The difficulty creeps in, though, when those same approaches
are used to try to predict the behavior of phenomena that are too complex to
conform to any such model. You can make such predictions with fairly good
results if you pay attention to history, because history is the product of the
full range of causes at work in comparable situations, and if A leads to B over
and over again in a sufficiently broad range of contexts, it’s usually safe to
assume that if A shows up again, B won’t be far behind. Ignore history, though,
and you throw away your one useful source of relevant data; ignore history,
come up with a mental model that says that A will be followed by Z, and insist
that since this can happen it will happen, and you’re doomed.
Human behavior, individual as well as collective, is
sufficiently complex that it falls into the category of things that rational
models divorced from historical testing regularly fail to predict. So do many other things that are part of
everyday life, but it’s usually the failure of rational philosophies to provide
a useful understanding of human behavior that drives the revolt against
rationalism. Over and over again, rational philosophies have proclaimed the
arrival of a better world defined by some abstract model of how human beings ought
to behave, some notion or other of what can happen, and the actions people have
taken to achieve that better world have resulted in misery and disaster; the
appeal of rationalism is potent enough that it normally takes a few centuries
of repeated failures for the point to be made, but once it sinks in, the age of
reason is effectively over.
That doesn’t mean that the intellectual tools of rationalism
go away—quite the contrary; the rise of what Spengler called the Second
Religiosity involves sweeping transformations of religion and rational
philosophy alike. More precisely, it demands the abandonment of extreme claims
on both sides, and the recognition of what it is that each does better than the
other. What comes after the age of reason isn’t a new age of faith—not right
away, at least; that’s further down the road—but an age in which the claims of
both contenders are illuminated by the lessons of history: an age of memory.
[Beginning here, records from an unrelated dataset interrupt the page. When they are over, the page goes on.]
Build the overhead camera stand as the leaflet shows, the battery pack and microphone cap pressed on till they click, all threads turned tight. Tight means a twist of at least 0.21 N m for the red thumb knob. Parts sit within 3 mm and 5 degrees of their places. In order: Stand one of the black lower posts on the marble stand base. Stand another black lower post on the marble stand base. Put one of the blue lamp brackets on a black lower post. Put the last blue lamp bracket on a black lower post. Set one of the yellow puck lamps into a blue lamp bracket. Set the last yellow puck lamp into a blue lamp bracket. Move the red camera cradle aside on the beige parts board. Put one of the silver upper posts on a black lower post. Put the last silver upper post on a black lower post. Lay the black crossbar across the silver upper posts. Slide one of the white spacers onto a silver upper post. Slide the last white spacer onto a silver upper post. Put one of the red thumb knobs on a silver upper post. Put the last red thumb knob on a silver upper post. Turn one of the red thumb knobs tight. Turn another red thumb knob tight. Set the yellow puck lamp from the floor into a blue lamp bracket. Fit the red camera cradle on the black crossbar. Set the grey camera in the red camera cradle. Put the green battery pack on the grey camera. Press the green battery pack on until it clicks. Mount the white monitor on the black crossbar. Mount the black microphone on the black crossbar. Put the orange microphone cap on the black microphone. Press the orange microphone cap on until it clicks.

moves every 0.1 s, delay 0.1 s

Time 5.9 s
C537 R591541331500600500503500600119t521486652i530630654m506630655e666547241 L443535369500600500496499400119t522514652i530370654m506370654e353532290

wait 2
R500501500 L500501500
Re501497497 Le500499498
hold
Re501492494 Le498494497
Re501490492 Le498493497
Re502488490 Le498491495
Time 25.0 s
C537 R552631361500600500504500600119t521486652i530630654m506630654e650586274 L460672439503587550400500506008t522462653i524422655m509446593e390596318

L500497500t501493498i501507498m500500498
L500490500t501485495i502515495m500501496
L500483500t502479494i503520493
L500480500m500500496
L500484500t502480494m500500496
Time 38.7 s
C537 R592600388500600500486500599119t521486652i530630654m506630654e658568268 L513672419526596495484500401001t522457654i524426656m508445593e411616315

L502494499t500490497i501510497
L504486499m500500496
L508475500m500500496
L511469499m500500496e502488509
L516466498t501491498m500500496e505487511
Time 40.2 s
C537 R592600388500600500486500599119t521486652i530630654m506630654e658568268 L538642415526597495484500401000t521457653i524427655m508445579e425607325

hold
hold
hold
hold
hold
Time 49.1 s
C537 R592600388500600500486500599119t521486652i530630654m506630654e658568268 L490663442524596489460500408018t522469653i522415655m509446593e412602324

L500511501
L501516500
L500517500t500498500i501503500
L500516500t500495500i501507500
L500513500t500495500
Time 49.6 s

That’s why, a few centuries after the rationalists of
Greece, India, and China had denounced or dismissed the gods, their heirs
quietly accepted a truce with the new religious movements of their time, and a
few centuries further on, the heirs of those heirs wove the values taught by
the accepted religion into their own philosophical systems. That’s also why,
over that same time, the major religions of those cultures quietly discarded
claimsthat couldn’t stand up to reasonable criticism. Where the Greeks of the Archaic period
believed in the literal truth of the Greek myths, and their descendants of the
time of Socrates and Plato were caught up in savage debates over whether the
old myths had any value at all, the Greeks of a later age accepted Symmachus’
neat summary—“Myths are things that never happened, but always are”—and saw no
conflict at all between pouring a libation to Zeus the Thunderer and taking in
a lecture on physics in which thunderbolts were explained by wholly physical
causes.
That state of mind is very far from the way that most people
in the contemporary industrial world, whether or not they consider themselves
to be religious, approach religious beliefs, narratives, and practices. The absurd lengths to which today’s Christian
fundamentalists take their insistence on the historical reality of the Noah’s
ark story, for example, in the face of conclusive geological evidence that
nothing of the sort happened in the time frame the Biblical narrative provides
for it, is equalled if not exceeded by the lengths to which their equal and
opposite numbers in the atheist camp take their insistence that all religions
everywhere can be reduced to these terms.